Alanon suggests that we work the program diligently for 6 months before making any major changes. The reason for this is that it takes time to develop and use the great new insights and tools to live by. I found my self esteem restored and the courage and wisdom to take the next right action for me.
I must note that I too thought I could not throw away a 17 year marriage and did not. He passed from cancer 7 years later and although, it was one of the most painful experiences in my life, I was happy I had program and learned and used this beautiful principles and tools. Keep coming back
I am going to be honest. Hope you don't mind. My ex (not an alcoholic) had a few affairs. I remember that feeling of not being wanted and he would hide the phone calls and letters...this was before texting. It was awful. The trust was gone. My AH currently has ruined the trust in my marriage. For me, once the trust was gone, there was no marriage!

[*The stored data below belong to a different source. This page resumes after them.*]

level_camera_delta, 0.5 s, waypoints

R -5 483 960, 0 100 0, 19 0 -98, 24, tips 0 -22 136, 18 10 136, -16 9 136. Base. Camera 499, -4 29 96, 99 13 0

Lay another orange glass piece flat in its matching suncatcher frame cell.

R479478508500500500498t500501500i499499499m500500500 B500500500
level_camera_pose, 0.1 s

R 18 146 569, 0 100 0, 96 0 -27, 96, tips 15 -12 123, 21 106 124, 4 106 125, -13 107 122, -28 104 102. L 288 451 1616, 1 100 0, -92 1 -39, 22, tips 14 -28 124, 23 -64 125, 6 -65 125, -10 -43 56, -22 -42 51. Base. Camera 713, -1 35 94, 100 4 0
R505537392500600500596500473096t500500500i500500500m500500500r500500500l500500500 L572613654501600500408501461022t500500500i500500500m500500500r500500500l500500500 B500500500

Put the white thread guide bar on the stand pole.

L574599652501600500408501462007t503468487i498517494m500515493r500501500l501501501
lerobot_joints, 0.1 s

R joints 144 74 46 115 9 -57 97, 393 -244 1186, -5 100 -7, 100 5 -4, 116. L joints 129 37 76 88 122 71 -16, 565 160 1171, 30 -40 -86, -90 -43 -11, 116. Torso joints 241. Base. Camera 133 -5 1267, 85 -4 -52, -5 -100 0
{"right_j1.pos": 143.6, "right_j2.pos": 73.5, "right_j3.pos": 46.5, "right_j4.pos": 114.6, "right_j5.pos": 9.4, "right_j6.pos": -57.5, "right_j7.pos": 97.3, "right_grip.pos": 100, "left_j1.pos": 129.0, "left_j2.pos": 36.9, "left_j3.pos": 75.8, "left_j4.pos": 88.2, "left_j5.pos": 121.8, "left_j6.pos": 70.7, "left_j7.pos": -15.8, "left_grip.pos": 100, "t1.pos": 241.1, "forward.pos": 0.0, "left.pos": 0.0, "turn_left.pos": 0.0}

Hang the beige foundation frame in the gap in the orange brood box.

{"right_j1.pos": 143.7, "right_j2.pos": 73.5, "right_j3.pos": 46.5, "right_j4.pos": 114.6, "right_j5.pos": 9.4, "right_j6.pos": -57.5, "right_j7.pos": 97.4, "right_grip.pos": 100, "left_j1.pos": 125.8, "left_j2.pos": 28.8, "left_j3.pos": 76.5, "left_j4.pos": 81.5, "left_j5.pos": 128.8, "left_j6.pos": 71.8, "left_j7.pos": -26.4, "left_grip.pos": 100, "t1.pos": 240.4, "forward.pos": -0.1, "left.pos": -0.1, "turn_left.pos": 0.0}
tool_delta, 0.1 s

I am going through divorce #2 so I understand how you feel. Your kids will be ok...in fact they might be proud of you if you kicked him to the curb. You deserve better than this. I was always worried about getting an STD too...something to think about! And do you want your kids thinking this is how a woman should be treated? My kids were a major deciding factor for me to end it. Yes, I am sad they didn't get a "normal" family life...but sometimes we have no choice and we have to put ourselves first. I wouldn't be able to put up with him having any contact with the other woman at all. I never really new for sure when or if they were having sex because he was a liar...so how could I ever know the truth? I told my ex to cut off all contact with the other woman and he couldn't do it, so we divorced. He married her and now they are getting divorced too. Oh well! Sometimes they think the grass is greener on the other side...they need to try it out for themselves...sometimes it isn't better is it??
Be strong and have boundaries for what behaviors you will or will not put up with. But don't make threats you can't carry out. In al anon there's a list of do's and dont's. They're helpful.
Hold your head up high. Keep coming back.
Ok, I am going to a hard a*** here. Let go of the Bible stuff...many get themselves into trouble living what they believe the Bible is telling them. Unless you are really good with your husband having an affair with another woman while he supposedly is in recovery and married to you (and they don't have to be having sex to be having an affair), you state what works for you and what does not work for you; calmly and strongly. You are worth more than his lousy leftovers. Find an al anon meeting, get your self esteem back and choose, with your head up, what works for YOUR life. (((hugs)))
I know the Bible tells us to be patient, kind, loving, humble, but it does not say doormat. Keep coming back...we will love you, support you and be honest with you.